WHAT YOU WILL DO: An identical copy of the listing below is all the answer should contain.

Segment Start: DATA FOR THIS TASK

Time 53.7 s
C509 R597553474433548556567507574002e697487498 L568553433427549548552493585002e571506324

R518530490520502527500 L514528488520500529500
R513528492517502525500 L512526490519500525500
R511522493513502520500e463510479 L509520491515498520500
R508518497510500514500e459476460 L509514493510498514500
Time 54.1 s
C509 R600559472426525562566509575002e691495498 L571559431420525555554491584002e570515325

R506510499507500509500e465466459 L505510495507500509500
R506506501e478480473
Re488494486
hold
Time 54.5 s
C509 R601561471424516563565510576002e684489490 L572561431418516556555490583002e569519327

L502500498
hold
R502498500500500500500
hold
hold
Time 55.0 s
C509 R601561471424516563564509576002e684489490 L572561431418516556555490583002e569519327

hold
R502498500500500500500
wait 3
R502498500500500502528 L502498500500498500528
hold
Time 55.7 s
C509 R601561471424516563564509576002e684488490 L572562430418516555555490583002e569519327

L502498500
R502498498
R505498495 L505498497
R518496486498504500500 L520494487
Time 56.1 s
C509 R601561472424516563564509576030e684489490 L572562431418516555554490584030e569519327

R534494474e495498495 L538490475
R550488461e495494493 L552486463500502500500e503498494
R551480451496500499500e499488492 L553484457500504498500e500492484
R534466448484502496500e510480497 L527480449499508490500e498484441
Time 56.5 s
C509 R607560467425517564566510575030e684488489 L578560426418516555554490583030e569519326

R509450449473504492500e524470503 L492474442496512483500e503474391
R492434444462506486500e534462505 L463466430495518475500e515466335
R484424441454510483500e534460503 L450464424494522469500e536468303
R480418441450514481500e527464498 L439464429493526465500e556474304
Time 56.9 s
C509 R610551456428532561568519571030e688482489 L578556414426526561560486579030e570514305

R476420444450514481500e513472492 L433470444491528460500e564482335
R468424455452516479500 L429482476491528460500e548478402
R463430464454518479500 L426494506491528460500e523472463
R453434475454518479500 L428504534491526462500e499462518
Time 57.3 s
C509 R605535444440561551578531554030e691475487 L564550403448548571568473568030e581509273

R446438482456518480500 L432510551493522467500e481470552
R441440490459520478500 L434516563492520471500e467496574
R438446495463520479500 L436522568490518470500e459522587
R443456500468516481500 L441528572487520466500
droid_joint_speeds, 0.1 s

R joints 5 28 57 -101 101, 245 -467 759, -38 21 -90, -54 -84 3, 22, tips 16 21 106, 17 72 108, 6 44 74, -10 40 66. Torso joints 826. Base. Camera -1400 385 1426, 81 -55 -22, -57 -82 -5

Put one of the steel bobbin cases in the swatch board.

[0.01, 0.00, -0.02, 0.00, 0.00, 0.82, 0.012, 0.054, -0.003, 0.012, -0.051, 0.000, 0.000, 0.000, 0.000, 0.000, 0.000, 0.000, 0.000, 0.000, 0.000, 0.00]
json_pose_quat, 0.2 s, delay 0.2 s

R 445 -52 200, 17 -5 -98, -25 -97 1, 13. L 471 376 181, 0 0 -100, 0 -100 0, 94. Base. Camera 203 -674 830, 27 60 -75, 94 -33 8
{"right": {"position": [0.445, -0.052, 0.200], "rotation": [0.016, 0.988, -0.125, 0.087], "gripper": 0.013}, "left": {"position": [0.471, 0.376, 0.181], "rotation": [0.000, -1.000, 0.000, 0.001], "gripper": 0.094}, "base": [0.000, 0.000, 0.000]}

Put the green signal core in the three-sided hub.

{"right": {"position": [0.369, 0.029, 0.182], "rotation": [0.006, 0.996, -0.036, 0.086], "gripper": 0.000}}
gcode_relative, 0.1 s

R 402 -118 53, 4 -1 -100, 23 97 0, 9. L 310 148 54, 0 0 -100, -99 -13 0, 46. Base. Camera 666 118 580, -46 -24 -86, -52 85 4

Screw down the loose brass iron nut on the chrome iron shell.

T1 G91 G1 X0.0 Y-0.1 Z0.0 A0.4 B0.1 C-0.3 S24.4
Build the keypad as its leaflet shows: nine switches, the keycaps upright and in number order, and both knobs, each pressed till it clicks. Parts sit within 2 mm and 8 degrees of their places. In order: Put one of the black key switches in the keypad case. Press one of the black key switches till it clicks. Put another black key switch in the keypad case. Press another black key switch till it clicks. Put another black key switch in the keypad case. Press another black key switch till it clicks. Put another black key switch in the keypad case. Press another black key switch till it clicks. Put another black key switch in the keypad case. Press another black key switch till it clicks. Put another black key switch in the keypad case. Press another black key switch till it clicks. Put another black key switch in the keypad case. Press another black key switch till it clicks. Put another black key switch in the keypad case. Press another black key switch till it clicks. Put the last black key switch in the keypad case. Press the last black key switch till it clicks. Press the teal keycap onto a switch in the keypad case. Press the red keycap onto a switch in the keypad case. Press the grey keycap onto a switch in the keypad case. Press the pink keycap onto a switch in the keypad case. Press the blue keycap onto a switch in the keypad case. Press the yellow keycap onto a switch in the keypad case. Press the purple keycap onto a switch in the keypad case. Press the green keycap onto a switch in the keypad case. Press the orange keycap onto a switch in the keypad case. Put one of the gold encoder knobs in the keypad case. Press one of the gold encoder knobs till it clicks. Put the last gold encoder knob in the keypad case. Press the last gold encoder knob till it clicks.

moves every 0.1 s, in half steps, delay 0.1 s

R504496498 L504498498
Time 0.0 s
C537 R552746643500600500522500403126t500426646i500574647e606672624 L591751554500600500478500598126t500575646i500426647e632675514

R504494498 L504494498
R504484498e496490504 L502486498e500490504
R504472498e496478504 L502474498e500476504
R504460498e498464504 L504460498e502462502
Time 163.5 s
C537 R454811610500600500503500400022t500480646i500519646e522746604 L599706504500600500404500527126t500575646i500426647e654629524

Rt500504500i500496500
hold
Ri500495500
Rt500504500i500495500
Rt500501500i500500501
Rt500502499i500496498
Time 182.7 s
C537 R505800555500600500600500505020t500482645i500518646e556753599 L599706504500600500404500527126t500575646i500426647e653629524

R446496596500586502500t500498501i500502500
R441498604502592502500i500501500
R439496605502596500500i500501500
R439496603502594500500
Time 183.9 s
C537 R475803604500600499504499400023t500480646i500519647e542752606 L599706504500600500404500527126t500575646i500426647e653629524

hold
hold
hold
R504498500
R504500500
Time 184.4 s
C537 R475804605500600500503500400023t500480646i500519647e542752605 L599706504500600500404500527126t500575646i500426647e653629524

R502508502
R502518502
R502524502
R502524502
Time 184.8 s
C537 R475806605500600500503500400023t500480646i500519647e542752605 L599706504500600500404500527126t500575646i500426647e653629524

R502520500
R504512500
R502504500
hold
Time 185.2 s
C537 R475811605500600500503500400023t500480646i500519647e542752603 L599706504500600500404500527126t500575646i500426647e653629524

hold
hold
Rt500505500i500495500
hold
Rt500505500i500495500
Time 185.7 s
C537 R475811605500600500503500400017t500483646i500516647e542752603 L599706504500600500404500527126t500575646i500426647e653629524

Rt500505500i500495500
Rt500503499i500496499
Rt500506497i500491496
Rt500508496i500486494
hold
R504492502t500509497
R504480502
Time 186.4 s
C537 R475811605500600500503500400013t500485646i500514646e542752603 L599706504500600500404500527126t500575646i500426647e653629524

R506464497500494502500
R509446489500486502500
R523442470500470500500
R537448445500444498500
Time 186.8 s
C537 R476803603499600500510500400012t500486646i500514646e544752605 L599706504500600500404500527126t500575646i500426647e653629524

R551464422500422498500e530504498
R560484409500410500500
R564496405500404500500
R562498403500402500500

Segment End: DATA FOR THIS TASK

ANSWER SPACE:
Time 53.7 s
C509 R597553474433548556567507574002e697487498 L568553433427549548552493585002e571506324

R518530490520502527500 L514528488520500529500
R513528492517502525500 L512526490519500525500
R511522493513502520500e463510479 L509520491515498520500
R508518497510500514500e459476460 L509514493510498514500
Time 54.1 s
C509 R600559472426525562566509575002e691495498 L571559431420525555554491584002e570515325

R506510499507500509500e465466459 L505510495507500509500
R506506501e478480473
Re488494486
hold
Time 54.5 s
C509 R601561471424516563565510576002e684489490 L572561431418516556555490583002e569519327

L502500498
hold
R502498500500500500500
hold
hold
Time 55.0 s
C509 R601561471424516563564509576002e684489490 L572561431418516556555490583002e569519327

hold
R502498500500500500500
wait 3
R502498500500500502528 L502498500500498500528
hold
Time 55.7 s
C509 R601561471424516563564509576002e684488490 L572562430418516555555490583002e569519327

L502498500
R502498498
R505498495 L505498497
R518496486498504500500 L520494487
Time 56.1 s
C509 R601561472424516563564509576030e684489490 L572562431418516555554490584030e569519327

R534494474e495498495 L538490475
R550488461e495494493 L552486463500502500500e503498494
R551480451496500499500e499488492 L553484457500504498500e500492484
R534466448484502496500e510480497 L527480449499508490500e498484441
Time 56.5 s
C509 R607560467425517564566510575030e684488489 L578560426418516555554490583030e569519326

R509450449473504492500e524470503 L492474442496512483500e503474391
R492434444462506486500e534462505 L463466430495518475500e515466335
R484424441454510483500e534460503 L450464424494522469500e536468303
R480418441450514481500e527464498 L439464429493526465500e556474304
Time 56.9 s
C509 R610551456428532561568519571030e688482489 L578556414426526561560486579030e570514305

R476420444450514481500e513472492 L433470444491528460500e564482335
R468424455452516479500 L429482476491528460500e548478402
R463430464454518479500 L426494506491528460500e523472463
R453434475454518479500 L428504534491526462500e499462518
Time 57.3 s
C509 R605535444440561551578531554030e691475487 L564550403448548571568473568030e581509273

R446438482456518480500 L432510551493522467500e481470552
R441440490459520478500 L434516563492520471500e467496574
R438446495463520479500 L436522568490518470500e459522587
R443456500468516481500 L441528572487520466500
droid_joint_speeds, 0.1 s

R joints 5 28 57 -101 101, 245 -467 759, -38 21 -90, -54 -84 3, 22, tips 16 21 106, 17 72 108, 6 44 74, -10 40 66. Torso joints 826. Base. Camera -1400 385 1426, 81 -55 -22, -57 -82 -5

Put one of the steel bobbin cases in the swatch board.

[0.01, 0.00, -0.02, 0.00, 0.00, 0.82, 0.012, 0.054, -0.003, 0.012, -0.051, 0.000, 0.000, 0.000, 0.000, 0.000, 0.000, 0.000, 0.000, 0.000, 0.000, 0.00]
json_pose_quat, 0.2 s, delay 0.2 s

R 445 -52 200, 17 -5 -98, -25 -97 1, 13. L 471 376 181, 0 0 -100, 0 -100 0, 94. Base. Camera 203 -674 830, 27 60 -75, 94 -33 8
{"right": {"position": [0.445, -0.052, 0.200], "rotation": [0.016, 0.988, -0.125, 0.087], "gripper": 0.013}, "left": {"position": [0.471, 0.376, 0.181], "rotation": [0.000, -1.000, 0.000, 0.001], "gripper": 0.094}, "base": [0.000, 0.000, 0.000]}

Put the green signal core in the three-sided hub.

{"right": {"position": [0.369, 0.029, 0.182], "rotation": [0.006, 0.996, -0.036, 0.086], "gripper": 0.000}}
gcode_relative, 0.1 s

R 402 -118 53, 4 -1 -100, 23 97 0, 9. L 310 148 54, 0 0 -100, -99 -13 0, 46. Base. Camera 666 118 580, -46 -24 -86, -52 85 4

Screw down the loose brass iron nut on the chrome iron shell.

T1 G91 G1 X0.0 Y-0.1 Z0.0 A0.4 B0.1 C-0.3 S24.4
Build the keypad as its leaflet shows: nine switches, the keycaps upright and in number order, and both knobs, each pressed till it clicks. Parts sit within 2 mm and 8 degrees of their places. In order: Put one of the black key switches in the keypad case. Press one of the black key switches till it clicks. Put another black key switch in the keypad case. Press another black key switch till it clicks. Put another black key switch in the keypad case. Press another black key switch till it clicks. Put another black key switch in the keypad case. Press another black key switch till it clicks. Put another black key switch in the keypad case. Press another black key switch till it clicks. Put another black key switch in the keypad case. Press another black key switch till it clicks. Put another black key switch in the keypad case. Press another black key switch till it clicks. Put another black key switch in the keypad case. Press another black key switch till it clicks. Put the last black key switch in the keypad case. Press the last black key switch till it clicks. Press the teal keycap onto a switch in the keypad case. Press the red keycap onto a switch in the keypad case. Press the grey keycap onto a switch in the keypad case. Press the pink keycap onto a switch in the keypad case. Press the blue keycap onto a switch in the keypad case. Press the yellow keycap onto a switch in the keypad case. Press the purple keycap onto a switch in the keypad case. Press the green keycap onto a switch in the keypad case. Press the orange keycap onto a switch in the keypad case. Put one of the gold encoder knobs in the keypad case. Press one of the gold encoder knobs till it clicks. Put the last gold encoder knob in the keypad case. Press the last gold encoder knob till it clicks.

moves every 0.1 s, in half steps, delay 0.1 s

R504496498 L504498498
Time 0.0 s
C537 R552746643500600500522500403126t500426646i500574647e606672624 L591751554500600500478500598126t500575646i500426647e632675514

R504494498 L504494498
R504484498e496490504 L502486498e500490504
R504472498e496478504 L502474498e500476504
R504460498e498464504 L504460498e502462502
Time 163.5 s
C537 R454811610500600500503500400022t500480646i500519646e522746604 L599706504500600500404500527126t500575646i500426647e654629524

Rt500504500i500496500
hold
Ri500495500
Rt500504500i500495500
Rt500501500i500500501
Rt500502499i500496498
Time 182.7 s
C537 R505800555500600500600500505020t500482645i500518646e556753599 L599706504500600500404500527126t500575646i500426647e653629524

R446496596500586502500t500498501i500502500
R441498604502592502500i500501500
R439496605502596500500i500501500
R439496603502594500500
Time 183.9 s
C537 R475803604500600499504499400023t500480646i500519647e542752606 L599706504500600500404500527126t500575646i500426647e653629524

hold
hold
hold
R504498500
R504500500
Time 184.4 s
C537 R475804605500600500503500400023t500480646i500519647e542752605 L599706504500600500404500527126t500575646i500426647e653629524

R502508502
R502518502
R502524502
R502524502
Time 184.8 s
C537 R475806605500600500503500400023t500480646i500519647e542752605 L599706504500600500404500527126t500575646i500426647e653629524

R502520500
R504512500
R502504500
hold
Time 185.2 s
C537 R475811605500600500503500400023t500480646i500519647e542752603 L599706504500600500404500527126t500575646i500426647e653629524

hold
hold
Rt500505500i500495500
hold
Rt500505500i500495500
Time 185.7 s
C537 R475811605500600500503500400017t500483646i500516647e542752603 L599706504500600500404500527126t500575646i500426647e653629524

Rt500505500i500495500
Rt500503499i500496499
Rt500506497i500491496
Rt500508496i500486494
hold
R504492502t500509497
R504480502
Time 186.4 s
C537 R475811605500600500503500400013t500485646i500514646e542752603 L599706504500600500404500527126t500575646i500426647e653629524

R506464497500494502500
R509446489500486502500
R523442470500470500500
R537448445500444498500
Time 186.8 s
C537 R476803603499600500510500400012t500486646i500514646e544752605 L599706504500600500404500527126t500575646i500426647e653629524

R551464422500422498500e530504498
R560484409500410500500
R564496405500404500500
R562498403500402500500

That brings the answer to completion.